My Writing Process: the round-robin blog tour

Last month my friend and colleague Aaron Householder tagged me in a sort of chain letter for bloggers wherein we answer a few questions and tag two more of our favorite writers to answer the same questions.  I'm several weeks late in my response, but the evil chain letter spirits have not descended yet, so I guess it's all good.

Before you read my answers to these questions, you can check out Aaron's blog Being Still, or this beautiful guest post he wrote for Cara Strickland about hospital waiting rooms.


1. What are you working on?

I'm working on the courage to tell people what I'm working on.  I'm working on saying it out loud without laughing hysterically.

I laugh every time.

I'm working on a book, a memoir about two years I spent in Southeast Asia a decade ago.

The world needs another memoir written by a privileged white woman in her early thirties, right?

 

2. How does your work differ from others in its genre?

Of course every work is unique because of the voice of its author. Allowing my voice to develop as honestly and authentically as possible might be my biggest task.

As it's shaping up, I see my memoir as a cross between two kinds of books.  It's part bildungsroman: a story of evangelical faith coming-of-age. And it's part missionary memoir (although I would never have called myself a missionary). It's both a celebration and a critique of the evangelical zeal I grew up infected with.  It's a way of turning the "missionary biography" conventions on their head, and examining the kinds of religious rhetoric that led me overseas in the first place.

It's also a love story, and I would be lying if I said that the CIA and spies didn't play into it too.

 

3. Why do you write what you do?

When I write for Christ and Pop Culture, I write about the things that inspire me, frustrate me, confuse me, and entertain me.  I write as a way of understanding my reaction and helping readers think through their cultural engagement more carefully.

When I write essays, like one I just finished about my chickens, or the one I wrote about traveling to Paris at sixteen, I usually write because an idea has been marinating inside me for a while, and I feel compelled to get it on paper.

With this book, there are a few reasons to write.  First, this year was the ten year anniversary of my moving overseas.  I found myself remembering some things, and unable to remember others.  I began to wonder what exactly I had learned from my experiences back then, and if the lessons had stuck.  I began to wonder if I had ever emerged from the dark night of the soul.  Had my faith matured, or shriveled up? So I began to write, in the beginning, as a way of making sure my experience wasn't wasted by reminding myself of what God had taught me.

I'm also writing this story as a way of showing what happens when a child reads books that tell her that the most exceptional, adventurous life she can have is the life overseas. I want to interrogate the idea that there is a distinction between a "normal" Christian life and an exceptional, radical Christian life.

4. How does your writing process work?

For smaller things, I have an idea that I turn over in my head for a while - a day, a week, a month, returning to it while I wash the dishes and cut the grass and try to fall asleep at night - until it's ready. Then I sit and write.

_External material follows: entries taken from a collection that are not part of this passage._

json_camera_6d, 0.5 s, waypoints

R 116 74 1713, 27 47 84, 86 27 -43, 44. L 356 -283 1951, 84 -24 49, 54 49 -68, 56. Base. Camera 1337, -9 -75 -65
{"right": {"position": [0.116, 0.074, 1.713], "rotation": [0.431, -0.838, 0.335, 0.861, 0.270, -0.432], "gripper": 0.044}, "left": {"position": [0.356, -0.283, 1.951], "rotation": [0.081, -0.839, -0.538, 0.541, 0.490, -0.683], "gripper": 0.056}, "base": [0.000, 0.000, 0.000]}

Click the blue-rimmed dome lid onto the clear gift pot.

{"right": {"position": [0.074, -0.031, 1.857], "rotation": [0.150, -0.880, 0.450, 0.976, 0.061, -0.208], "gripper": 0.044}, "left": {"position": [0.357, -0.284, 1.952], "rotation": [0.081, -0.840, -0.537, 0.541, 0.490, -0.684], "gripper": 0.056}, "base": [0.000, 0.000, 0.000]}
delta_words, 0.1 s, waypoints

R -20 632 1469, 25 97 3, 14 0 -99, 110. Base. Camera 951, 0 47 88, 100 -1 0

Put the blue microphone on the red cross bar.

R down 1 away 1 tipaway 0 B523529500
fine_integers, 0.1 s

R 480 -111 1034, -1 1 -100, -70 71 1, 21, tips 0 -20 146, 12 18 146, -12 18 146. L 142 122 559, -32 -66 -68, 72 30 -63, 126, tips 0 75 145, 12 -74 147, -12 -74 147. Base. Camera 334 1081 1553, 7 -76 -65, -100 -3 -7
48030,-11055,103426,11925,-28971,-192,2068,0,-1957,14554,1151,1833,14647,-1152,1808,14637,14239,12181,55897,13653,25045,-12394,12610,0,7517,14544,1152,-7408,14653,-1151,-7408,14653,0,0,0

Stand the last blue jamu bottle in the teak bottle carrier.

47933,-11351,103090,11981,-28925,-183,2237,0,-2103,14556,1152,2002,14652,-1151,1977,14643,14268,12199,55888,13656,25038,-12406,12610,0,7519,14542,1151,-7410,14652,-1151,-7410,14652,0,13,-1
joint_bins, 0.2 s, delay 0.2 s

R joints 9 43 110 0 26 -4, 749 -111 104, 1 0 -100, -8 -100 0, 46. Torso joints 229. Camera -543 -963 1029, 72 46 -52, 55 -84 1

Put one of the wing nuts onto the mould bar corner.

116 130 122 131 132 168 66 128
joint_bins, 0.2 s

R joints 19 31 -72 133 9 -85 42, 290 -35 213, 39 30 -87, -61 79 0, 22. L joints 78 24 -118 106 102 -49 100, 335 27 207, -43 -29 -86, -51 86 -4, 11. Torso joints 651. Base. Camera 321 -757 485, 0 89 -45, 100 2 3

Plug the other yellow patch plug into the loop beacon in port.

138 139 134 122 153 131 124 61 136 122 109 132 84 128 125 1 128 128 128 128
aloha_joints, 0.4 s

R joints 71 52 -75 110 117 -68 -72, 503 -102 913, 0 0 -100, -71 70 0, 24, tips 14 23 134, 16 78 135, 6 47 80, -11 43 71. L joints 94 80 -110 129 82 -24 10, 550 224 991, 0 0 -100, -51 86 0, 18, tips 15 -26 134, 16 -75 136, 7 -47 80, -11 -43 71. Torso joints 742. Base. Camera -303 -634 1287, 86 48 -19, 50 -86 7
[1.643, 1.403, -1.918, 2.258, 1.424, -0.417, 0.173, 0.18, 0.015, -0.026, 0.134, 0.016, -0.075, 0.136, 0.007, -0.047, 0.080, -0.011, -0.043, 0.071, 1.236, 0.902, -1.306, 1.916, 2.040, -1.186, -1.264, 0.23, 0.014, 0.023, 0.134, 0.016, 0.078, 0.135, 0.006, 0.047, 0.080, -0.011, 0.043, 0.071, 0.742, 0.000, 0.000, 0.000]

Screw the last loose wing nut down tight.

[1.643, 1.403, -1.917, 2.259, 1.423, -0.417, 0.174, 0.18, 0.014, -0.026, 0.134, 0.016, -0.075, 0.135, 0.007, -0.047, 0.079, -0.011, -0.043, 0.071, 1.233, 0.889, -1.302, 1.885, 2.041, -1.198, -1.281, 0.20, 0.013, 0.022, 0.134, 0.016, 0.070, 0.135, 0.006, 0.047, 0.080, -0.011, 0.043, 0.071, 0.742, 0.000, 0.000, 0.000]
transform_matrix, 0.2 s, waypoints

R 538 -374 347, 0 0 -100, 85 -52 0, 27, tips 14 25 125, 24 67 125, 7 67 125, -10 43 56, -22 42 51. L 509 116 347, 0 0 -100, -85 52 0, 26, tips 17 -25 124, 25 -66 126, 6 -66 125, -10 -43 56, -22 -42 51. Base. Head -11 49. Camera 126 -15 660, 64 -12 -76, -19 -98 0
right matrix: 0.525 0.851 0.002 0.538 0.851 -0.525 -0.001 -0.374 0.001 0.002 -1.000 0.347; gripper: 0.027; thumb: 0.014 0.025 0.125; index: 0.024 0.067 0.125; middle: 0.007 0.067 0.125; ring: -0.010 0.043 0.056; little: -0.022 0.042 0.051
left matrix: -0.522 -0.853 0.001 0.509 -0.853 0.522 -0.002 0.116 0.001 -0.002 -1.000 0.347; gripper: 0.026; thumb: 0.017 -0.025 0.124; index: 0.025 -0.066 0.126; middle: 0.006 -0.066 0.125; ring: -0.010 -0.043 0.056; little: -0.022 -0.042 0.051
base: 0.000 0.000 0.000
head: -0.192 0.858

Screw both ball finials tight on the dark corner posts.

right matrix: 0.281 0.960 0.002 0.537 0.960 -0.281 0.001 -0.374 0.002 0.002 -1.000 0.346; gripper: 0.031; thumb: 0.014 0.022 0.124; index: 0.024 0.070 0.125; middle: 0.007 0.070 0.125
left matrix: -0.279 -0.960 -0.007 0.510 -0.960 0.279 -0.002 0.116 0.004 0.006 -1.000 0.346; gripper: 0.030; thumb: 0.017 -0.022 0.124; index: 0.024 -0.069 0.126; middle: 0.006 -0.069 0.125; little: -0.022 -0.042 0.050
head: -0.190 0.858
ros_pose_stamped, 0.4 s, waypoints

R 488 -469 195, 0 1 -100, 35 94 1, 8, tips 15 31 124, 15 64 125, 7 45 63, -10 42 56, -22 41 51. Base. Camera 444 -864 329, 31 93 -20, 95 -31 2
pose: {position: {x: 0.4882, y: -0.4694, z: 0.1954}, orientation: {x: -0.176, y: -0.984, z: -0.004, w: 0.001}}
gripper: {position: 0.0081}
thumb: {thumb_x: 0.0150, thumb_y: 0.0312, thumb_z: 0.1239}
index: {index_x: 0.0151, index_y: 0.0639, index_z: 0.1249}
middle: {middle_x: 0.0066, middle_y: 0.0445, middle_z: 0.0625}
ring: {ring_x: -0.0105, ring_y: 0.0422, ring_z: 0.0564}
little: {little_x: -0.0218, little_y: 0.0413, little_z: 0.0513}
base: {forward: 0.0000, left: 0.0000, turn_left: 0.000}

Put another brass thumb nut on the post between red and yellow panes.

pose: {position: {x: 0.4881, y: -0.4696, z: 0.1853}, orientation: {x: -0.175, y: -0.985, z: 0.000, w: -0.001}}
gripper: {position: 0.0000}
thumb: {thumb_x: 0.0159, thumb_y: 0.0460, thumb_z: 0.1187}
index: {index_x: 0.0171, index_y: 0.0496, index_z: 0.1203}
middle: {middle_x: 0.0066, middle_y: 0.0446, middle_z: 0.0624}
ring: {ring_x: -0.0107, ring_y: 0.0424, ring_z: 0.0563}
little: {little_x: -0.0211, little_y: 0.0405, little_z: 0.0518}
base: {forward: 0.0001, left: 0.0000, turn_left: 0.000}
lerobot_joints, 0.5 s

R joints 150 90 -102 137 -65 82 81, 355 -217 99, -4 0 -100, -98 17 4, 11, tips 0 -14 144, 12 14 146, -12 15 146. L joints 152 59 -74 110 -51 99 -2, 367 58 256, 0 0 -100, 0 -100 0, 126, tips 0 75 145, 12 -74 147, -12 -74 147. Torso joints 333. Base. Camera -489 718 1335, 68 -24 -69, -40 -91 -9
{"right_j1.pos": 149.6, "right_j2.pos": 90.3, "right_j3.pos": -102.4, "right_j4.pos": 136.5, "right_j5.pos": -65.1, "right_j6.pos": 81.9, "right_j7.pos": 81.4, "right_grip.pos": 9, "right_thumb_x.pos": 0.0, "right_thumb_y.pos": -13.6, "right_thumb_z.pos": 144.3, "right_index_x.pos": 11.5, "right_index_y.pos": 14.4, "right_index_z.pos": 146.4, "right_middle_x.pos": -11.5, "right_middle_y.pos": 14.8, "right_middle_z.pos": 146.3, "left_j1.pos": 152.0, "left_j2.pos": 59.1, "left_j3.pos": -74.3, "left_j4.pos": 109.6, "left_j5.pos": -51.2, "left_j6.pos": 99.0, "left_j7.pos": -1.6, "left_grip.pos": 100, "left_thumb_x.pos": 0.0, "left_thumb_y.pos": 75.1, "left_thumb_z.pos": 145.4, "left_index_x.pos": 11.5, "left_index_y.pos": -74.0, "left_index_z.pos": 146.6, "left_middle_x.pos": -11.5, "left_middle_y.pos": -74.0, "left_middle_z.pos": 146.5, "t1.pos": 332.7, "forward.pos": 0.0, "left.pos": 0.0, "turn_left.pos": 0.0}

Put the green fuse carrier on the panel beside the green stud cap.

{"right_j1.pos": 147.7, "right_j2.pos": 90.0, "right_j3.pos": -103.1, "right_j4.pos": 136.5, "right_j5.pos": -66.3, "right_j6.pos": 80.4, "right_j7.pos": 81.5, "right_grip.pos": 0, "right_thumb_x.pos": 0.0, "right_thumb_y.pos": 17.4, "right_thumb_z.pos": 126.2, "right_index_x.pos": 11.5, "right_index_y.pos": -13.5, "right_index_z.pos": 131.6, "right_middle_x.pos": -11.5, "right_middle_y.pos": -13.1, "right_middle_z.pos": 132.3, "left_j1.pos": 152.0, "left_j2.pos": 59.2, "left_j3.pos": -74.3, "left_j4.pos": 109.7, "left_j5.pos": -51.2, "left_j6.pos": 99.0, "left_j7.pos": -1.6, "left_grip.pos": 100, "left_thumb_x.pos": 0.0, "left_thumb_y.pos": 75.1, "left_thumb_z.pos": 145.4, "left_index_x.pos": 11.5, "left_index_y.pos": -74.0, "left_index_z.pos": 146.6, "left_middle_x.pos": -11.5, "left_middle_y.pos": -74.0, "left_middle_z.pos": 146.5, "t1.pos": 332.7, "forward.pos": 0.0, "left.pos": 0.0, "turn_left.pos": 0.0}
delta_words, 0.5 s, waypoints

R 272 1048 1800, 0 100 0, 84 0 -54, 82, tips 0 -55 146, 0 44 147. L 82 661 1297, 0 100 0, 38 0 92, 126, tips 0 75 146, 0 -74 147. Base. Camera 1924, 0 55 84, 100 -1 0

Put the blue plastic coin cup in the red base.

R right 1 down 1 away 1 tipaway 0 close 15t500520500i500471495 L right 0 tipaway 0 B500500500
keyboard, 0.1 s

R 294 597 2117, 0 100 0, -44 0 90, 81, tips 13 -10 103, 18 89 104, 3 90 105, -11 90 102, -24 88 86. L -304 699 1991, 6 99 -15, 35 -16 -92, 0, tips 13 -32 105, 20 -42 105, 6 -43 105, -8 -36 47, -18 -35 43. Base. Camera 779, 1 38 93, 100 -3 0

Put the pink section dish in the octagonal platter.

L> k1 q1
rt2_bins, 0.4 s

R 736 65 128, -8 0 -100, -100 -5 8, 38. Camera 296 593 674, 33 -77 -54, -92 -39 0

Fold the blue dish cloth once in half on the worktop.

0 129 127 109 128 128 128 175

For longer pieces- well, that's something I'm still figuring out. Right now it looks like three documents.  One has notes, outlines, random thoughts that might fit somewhere someday.  One has quotes (and citations!) that I think I might use.  A third has my manuscript, just a story I'm writing from beginning to end.  Then on my desk there are four old journals I'm referring to, letters and photos to jog my memory, and stacks of books I want to read for research and for sharpening my craft. I tried to create a big outline on butcher paper, but my kids came in and colored all over it, so... now my outline is just a bunch of hearts and scribbles.  Which, actually, seems fairly appropriate.

One thing that's invaluable to my writing process is my writing group, five women spread out across the globe who bounce ideas back and forth with me over voxer and read and edit my work on a regular basis.  Maybe most of all, they believe in me.  Writers, find yourself a group like that.

 

I'm tagging two of my favorite writers who have been too busy to blog much lately.  This will give them a reason to get back online, at least for half a second.

Christiana Peterson writes fiction, poetry, songs, and essays, and lives in intentional community on a farm in Illinois.  On her blog The Beauty of This Hour, she talks about finding joy in art, farm life, community, and family.

This year Jessica Goudeau finished her PhD at a big university in Texas AND adopted a third daughter from China.  When she should probably be sleeping, she writes about refugees, adoption, and active verbs like hilltribering.